Hal itu disampaikan Barnabas saat mengikuti kegiatan Focus Grup Discussion (FGD) penjaringan pokok-pokok pikiran penyusunan kebijakan pembangunan otonomi khusus (otsus) di bidang pendidikan , kesehatan, bagi orang asli Papua periode 2023-2042 di Vega Hotel Sorong, Jumat (14/10/2022).
“Kekurangan guru itu terjadi karena pemekaran tetap jalan tapi pemerintah tidak pernah juga membuka kesempatan untuk penerimaan pegawai. Akibatnya guru yang tadinya hanya sedikit di satu sekolah, sudah dipecah-pecahkan ke sekolah-sekolah sesuai dengan kampung-kampung yang dimekarkan,”jelas Barnabas.

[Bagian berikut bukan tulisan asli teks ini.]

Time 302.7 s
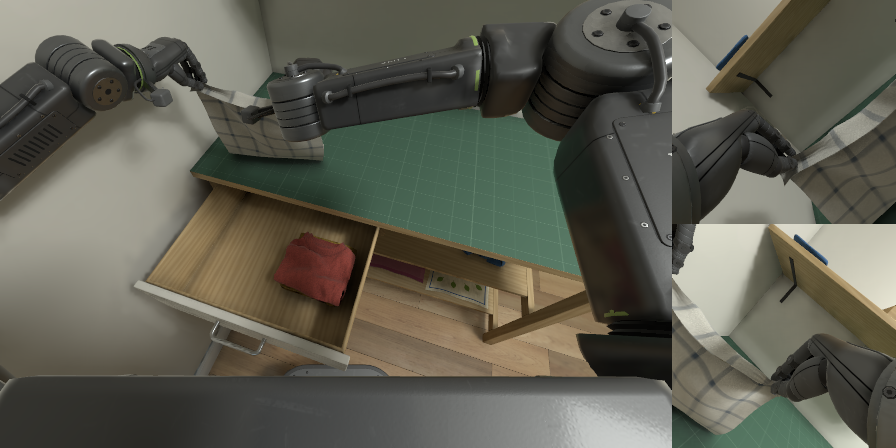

Dikatakannya, jika terjadi pemekaran di Provinsi, maka secara otomatis kabupaten/kota dan distrik akan bertambah, sehingga sekolah akan dibangun karena mengikuti keadaan masyarakat yang juga semakin bertambah.
“Kalau sudah seperti itu pasti kita akan mengikuti keadaan masyarakat. Di mana masyarakat berkumpul di situlah kita harus membangun sekolah. Makanya kekurangan guru ini terjadi akibat pemekaran,”ucapnya.
Akibat dari kekurangan guru tersebut, kata Barnabas, kualitas belajar mengajar menjadi tidak efektif dan menyebabkan rendahnya prestasi siswa.
“Jadi mohon maaf kalau ada anakyang tidak tahu baca karena guru hanya satu, dua. Belum lagi Pemerintah menghapus Sekolah Pendidikan Guru (SPG) dan banyak guru SPG-SPG yang sudah pensiun, sehingga sekarang guru diisi oleh mereka yang baru lulus S1,”ungkapnya.
Kendati demikian, ia bersyukur bersyukur dengan adanya Peraturan Pemerintah (PP) 106 dan PP 107 di Undang undang Otsus Nomor 2 Tahun 2021 tentang Penerimaan, Pengelolaan, Pengawasan, dan Rencana Induk Percepatan Pembangunan.
“Tapi yang menjadi pertanyaan saya, setelah kita mengeluarkan uang untuk menyekolahkan guru-guru kita yang setara D2 atau D3, apakah ada jaminan untuk pemerintah menjadikan mereka pegawai negeri atau tidak itu juga jadi persoalan. Jangan sampai kita sudah kuliahkan masyarakat kita tapi aturan di pusat tidak mngizinkan sama saja bohong,”tuturnya.
Oleh karena itu, Barnabas berharap lewat FGD yang itu permasalahan tersebut bisa dievaluasi oleh pemerintah daerah.
“Dalam undang-undang otsus itu 30 persen untuk dana pendidikan dan kesehatan. Persoalannya kepala daerah tidak ada yang melaksanakan amanat otsus itu. Selama ini tidak reward dan punishment atau sanksi bagi mereka yang tidak memenuhi aturan pendidikan dan itu selalu diabaikan,”pungkasnya.